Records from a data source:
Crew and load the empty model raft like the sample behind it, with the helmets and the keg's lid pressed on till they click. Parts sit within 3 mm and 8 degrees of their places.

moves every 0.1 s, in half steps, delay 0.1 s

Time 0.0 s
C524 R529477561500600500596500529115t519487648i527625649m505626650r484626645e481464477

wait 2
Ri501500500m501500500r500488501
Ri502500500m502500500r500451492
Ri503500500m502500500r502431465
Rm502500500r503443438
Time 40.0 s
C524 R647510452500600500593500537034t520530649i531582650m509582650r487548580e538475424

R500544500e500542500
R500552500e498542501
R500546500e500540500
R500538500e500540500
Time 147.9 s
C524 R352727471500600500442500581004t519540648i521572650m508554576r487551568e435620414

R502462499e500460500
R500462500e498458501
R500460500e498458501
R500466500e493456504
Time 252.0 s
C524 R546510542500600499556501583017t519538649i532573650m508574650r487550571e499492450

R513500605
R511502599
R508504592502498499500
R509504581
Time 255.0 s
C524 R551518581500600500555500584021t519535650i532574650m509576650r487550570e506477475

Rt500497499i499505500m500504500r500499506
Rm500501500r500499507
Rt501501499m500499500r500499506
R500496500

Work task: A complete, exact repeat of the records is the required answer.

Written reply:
Crew and load the empty model raft like the sample behind it, with the helmets and the keg's lid pressed on till they click. Parts sit within 3 mm and 8 degrees of their places.

moves every 0.1 s, in half steps, delay 0.1 s

Time 0.0 s
C524 R529477561500600500596500529115t519487648i527625649m505626650r484626645e481464477

wait 2
Ri501500500m501500500r500488501
Ri502500500m502500500r500451492
Ri503500500m502500500r502431465
Rm502500500r503443438
Time 40.0 s
C524 R647510452500600500593500537034t520530649i531582650m509582650r487548580e538475424

R500544500e500542500
R500552500e498542501
R500546500e500540500
R500538500e500540500
Time 147.9 s
C524 R352727471500600500442500581004t519540648i521572650m508554576r487551568e435620414

R502462499e500460500
R500462500e498458501
R500460500e498458501
R500466500e493456504
Time 252.0 s
C524 R546510542500600499556501583017t519538649i532573650m508574650r487550571e499492450

R513500605
R511502599
R508504592502498499500
R509504581
Time 255.0 s
C524 R551518581500600500555500584021t519535650i532574650m509576650r487550570e506477475

Rt500497499i499505500m500504500r500499506
Rm500501500r500499507
Rt501501499m500499500r500499506
R500496500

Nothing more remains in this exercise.